Parents spend years providing for their children -- often beyond the time frame they are legally required to do so. The Affordable Care Act allows parents to insure their adult children until the age of 26. Aging parents do not get the same luxury. Most health insurance plans do not offer the ability to cover your parents on your health insurance policy. Some companies offer varying types of dependent coverage which could cover your mother -- if you’re lucky.
Evaluate Your Insurance
Health insurance policies come in two main types: individual and family plans. Under an individual health plan, you cannot add any dependents to your health insurance policy. If you have family plan coverage, you need to investigate further. Most dependent plans are for spouse and children only. In rare instances, you can get adult dependent coverage that allows you to cover elderly parents. Your insurance provider can provide more details into exact details for your health insurance options.
Do You Qualify?
Insurance policies which offer elderly parent coverage often come with specific rules to qualify. You might need to prove your parent is a dependent as specified by IRS rules. In this case, your mother must live with you and you must provide more than half of her support during the year. In addition, your mother cannot have other health insurance coverage through her own employer or Medicare.

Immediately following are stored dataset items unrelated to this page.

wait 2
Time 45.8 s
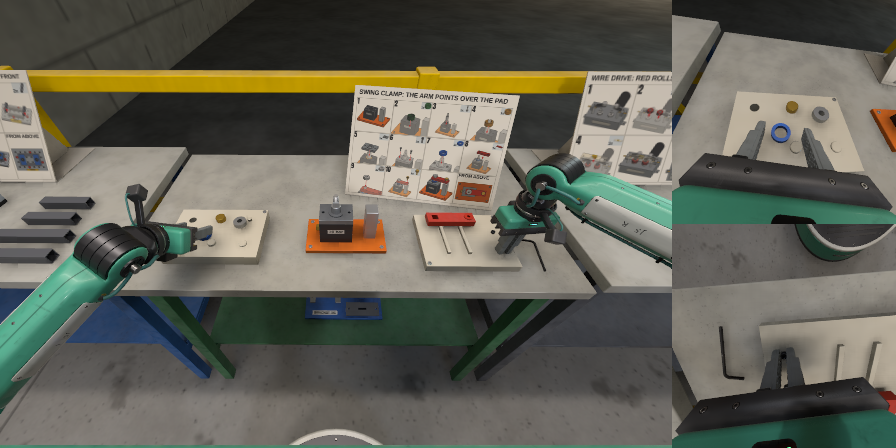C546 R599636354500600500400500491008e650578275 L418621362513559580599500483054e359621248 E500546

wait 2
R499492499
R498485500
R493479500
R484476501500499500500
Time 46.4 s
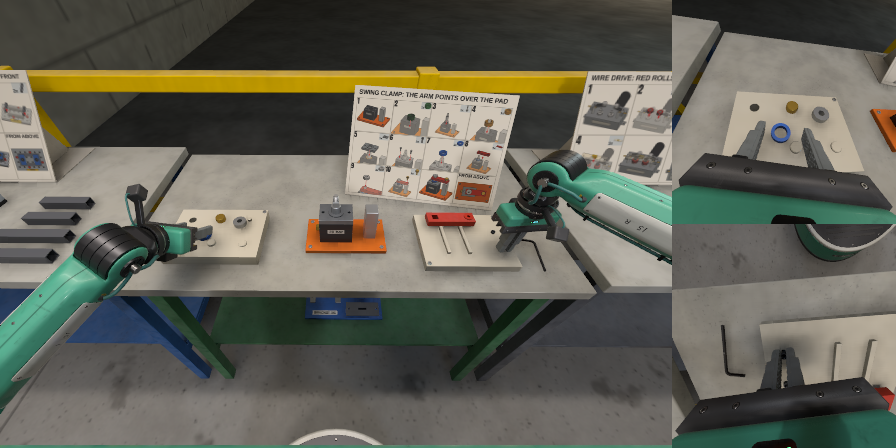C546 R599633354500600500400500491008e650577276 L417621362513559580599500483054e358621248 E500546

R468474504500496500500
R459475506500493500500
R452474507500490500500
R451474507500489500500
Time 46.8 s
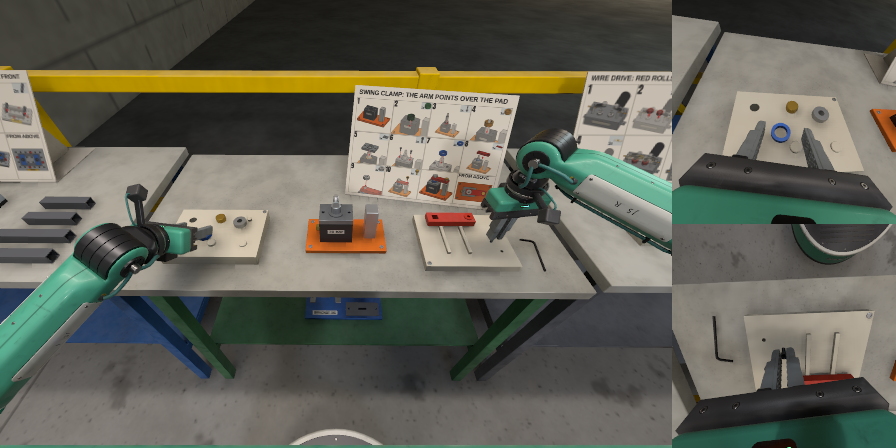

Once you establish that your mother qualifies for your health insurance plan, contact your plan provider to sign her up. Every year your health insurance provider designates a specific time frame for open enrollment. During open enrollment, you can make changes to your policy to add or drop coverage or dependents. Obtain the correct documentation from your human resources provider and submit the required paperwork.
If you do not qualify, you have other options to insure your mother. Beginning in 2014, your mother cannot be turned down for health insurance based on pre-existing conditions. You can sign her up for her own private plan to cover her health needs through private insurance companies or the state-run health insurance exchanges. The Affordable Care Act also extends the Medicaid program to anyone earning up to $15,000 a year.